Ousmane Sonko à Mbacké : indépendance financière et ambitions politiques du Pastef

Lors de sa tournée dans la région de Diourbel, marquée par les « 48 heures du Pastef », Ousmane Sonko a défendu avec force l’autonomie financière de son parti. Le leader politique a profité de ses discours à Touba et Sadio pour retracer les origines de son mouvement et partager ses perspectives sur la gestion actuelle de l’État.
Un financement militant, loin des fonds publics
À Touba, devant une foule de sympathisants, Ousmane Sonko a détaillé le modèle économique du Pastef. Face aux critiques sur la vente massive de cartes d’adhésion, il a réaffirmé l’indépendance financière de son parti. « Pastef ne vit pas des deniers de l’État, c’est haram pour nous », a-t-il souligné, insistant sur une gestion transparente et responsable.

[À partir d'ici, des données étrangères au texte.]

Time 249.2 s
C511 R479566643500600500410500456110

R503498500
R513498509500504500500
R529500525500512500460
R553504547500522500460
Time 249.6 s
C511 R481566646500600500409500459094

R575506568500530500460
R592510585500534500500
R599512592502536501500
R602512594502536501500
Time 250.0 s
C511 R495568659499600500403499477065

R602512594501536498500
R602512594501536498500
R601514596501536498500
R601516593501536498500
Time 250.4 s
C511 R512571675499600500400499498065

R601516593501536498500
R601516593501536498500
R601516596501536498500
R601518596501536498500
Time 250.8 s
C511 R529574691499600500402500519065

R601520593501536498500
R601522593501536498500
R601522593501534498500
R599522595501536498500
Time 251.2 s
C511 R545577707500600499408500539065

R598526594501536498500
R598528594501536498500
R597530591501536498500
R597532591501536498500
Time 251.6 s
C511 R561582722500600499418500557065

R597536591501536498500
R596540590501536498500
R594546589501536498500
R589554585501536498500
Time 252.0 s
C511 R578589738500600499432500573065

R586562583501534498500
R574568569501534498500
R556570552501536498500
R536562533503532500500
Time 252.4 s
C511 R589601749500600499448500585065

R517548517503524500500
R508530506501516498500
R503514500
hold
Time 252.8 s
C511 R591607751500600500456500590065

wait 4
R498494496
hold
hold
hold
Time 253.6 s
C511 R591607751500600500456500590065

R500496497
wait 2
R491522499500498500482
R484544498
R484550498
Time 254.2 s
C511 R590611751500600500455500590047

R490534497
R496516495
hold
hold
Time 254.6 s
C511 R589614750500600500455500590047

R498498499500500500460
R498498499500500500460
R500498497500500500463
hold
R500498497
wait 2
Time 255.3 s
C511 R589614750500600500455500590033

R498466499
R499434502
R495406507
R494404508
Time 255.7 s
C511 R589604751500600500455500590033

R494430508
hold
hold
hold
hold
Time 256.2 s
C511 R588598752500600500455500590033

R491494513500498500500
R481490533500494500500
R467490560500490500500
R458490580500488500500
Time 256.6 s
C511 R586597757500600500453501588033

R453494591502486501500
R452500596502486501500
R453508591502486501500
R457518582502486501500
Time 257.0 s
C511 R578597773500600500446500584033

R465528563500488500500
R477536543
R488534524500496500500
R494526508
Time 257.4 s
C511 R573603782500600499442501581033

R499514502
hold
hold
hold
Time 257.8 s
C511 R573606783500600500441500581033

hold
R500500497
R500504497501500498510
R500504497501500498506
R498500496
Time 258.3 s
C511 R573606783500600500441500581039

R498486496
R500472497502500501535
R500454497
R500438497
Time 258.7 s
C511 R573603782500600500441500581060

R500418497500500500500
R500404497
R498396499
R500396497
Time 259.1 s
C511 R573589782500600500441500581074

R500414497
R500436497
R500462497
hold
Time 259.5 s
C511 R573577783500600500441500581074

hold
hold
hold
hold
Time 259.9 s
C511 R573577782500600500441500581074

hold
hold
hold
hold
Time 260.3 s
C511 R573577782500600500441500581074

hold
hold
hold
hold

Le leader a souligné l’engouement sans précédent pour les adhésions, illustré par la vente record des cartes. « Avant 16 heures, les 13 000 cartes initialement prévues étaient déjà épuisées. Une nouvelle commande a dû être lancée depuis Dakar », a-t-il annoncé avec fierté. Il a aussi conseillé à ses militants de rester unis et de ne pas s’éparpiller face aux provocations extérieures. « Si le Sénégal vit en paix, le Pastef remportera tout. Aucune élection ne lui échappera », a-t-il déclaré avec conviction.
Un rappel historique et des questions sur l’action gouvernementale
À Sadio, Ousmane Sonko a adopté un ton plus analytique pour revenir sur l’alternance politique de mars 2024. Il a mis en avant son rôle clé dans la désignation de Bassirou Diomaye Faye comme candidat du parti, après l’invalidation de sa propre candidature. Pour lui, cette transition s’inscrit dans une légitimité historique et politique solide.
Le leader a aussi exprimé des réserves sur la direction actuelle de l’exécutif. Sans remettre en cause directement l’action présidentielle, il a pointé un possible écart entre les promesses initiales et les réalisations actuelles, soulignant ainsi une distinction entre la ligne du Pastef et les choix de l’État.
2026 et 2029 : des scrutins décisifs pour le projet politique
Ousmane Sonko considère que le combat politique mené jusqu’ici a atteint 80 % de ses objectifs. Désormais, il se positionne comme le garant des valeurs fondatrices de son mouvement. Les prochaines élections, en 2026 puis en 2029, s’annoncent comme des étapes majeures pour concrétiser l’ambition initiale du Pastef.
Ce message, adressé à la base militante, réaffirme son leadership et son influence sur l’avenir politique du pays. Le leader a ainsi montré que son parti reste déterminé à jouer un rôle central dans les années à venir.